The climax of her efforts to protect both herself and those close to her comes to a head as she meets with the director of a rival drug gang. Veteran actress Helen Hunt is perfect in the minor but significant role of Claire, the rival drug lord, who plays odd mind games with Ava in an intriguing psychological fencing match. It’s an unusual scene, in which Ava’s personality is made clearer, and Claire’s understated dominance and casual speech do not quite conceal the threat she represents. 

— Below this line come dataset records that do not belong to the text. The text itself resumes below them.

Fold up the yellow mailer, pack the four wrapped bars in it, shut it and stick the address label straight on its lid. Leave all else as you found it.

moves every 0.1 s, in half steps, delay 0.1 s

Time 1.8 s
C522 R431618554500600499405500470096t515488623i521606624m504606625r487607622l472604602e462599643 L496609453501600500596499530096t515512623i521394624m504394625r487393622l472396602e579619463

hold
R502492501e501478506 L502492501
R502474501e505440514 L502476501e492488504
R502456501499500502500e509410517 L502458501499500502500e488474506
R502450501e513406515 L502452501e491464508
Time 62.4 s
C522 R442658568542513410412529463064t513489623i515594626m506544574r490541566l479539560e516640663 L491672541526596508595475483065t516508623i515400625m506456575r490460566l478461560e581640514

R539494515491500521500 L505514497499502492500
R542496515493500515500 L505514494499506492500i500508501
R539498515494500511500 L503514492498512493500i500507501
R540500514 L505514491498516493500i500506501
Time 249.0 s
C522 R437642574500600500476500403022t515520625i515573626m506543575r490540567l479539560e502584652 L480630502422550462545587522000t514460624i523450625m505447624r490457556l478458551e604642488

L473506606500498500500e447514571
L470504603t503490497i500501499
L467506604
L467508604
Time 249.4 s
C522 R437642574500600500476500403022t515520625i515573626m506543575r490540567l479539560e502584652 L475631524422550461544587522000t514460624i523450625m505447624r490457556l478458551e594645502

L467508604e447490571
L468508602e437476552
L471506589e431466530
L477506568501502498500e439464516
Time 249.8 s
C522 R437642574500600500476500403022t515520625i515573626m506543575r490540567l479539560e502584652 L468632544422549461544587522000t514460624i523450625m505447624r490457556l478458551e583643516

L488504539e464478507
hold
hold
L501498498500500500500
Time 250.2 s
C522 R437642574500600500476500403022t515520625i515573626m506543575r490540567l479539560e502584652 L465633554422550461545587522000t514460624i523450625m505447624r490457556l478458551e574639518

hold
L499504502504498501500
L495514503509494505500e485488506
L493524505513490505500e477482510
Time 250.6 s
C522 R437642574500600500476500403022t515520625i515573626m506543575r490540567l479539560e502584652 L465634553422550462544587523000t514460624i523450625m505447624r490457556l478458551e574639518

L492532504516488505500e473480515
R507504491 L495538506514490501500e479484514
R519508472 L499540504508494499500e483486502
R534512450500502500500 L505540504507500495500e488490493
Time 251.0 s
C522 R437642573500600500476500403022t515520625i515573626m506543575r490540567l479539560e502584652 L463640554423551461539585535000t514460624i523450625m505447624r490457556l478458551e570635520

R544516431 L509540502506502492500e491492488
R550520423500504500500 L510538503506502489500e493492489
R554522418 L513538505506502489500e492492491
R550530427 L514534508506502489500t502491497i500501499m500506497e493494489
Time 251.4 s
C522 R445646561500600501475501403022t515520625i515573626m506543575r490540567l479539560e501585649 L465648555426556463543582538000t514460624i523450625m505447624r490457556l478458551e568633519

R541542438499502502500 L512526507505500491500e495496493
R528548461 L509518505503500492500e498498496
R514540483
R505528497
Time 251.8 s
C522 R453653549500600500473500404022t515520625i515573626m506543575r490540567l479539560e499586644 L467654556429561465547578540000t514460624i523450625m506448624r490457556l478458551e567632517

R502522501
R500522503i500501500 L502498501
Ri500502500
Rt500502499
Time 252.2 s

The frantic pace and emotional turmoil are enhanced by the camera work, which tends to focus tightly on Ava, and by a harsh, minimal musical score that sets the tone without distracting from the action. Giroux chose to shoot the film in Super 60; he describes digital as “too perfect” for the look he was going for, and since “Ava is rough,” the film portrays her better. The director describes the entire movie as “rough,” in fact, and deliberately chose a dark, washed-out look for much of the footage, occasionally using light and colour, in the form of fireworks, lightning, or a colourful carnival, to both relieve and emphasise the darkness. 

The dynamic, intense story holds the attention in spite of the lengthy, sometimes repetitive chase scenes and subdued dialogue. Ava’s predicament, and the difficult decisions she is forced to make, are made surprisingly relatable, from the initial disaster that starts the action to the surprising flash-forward that concludes the film, on as high a note as the situation could allow. Fans of action movies will definitely enjoy this one.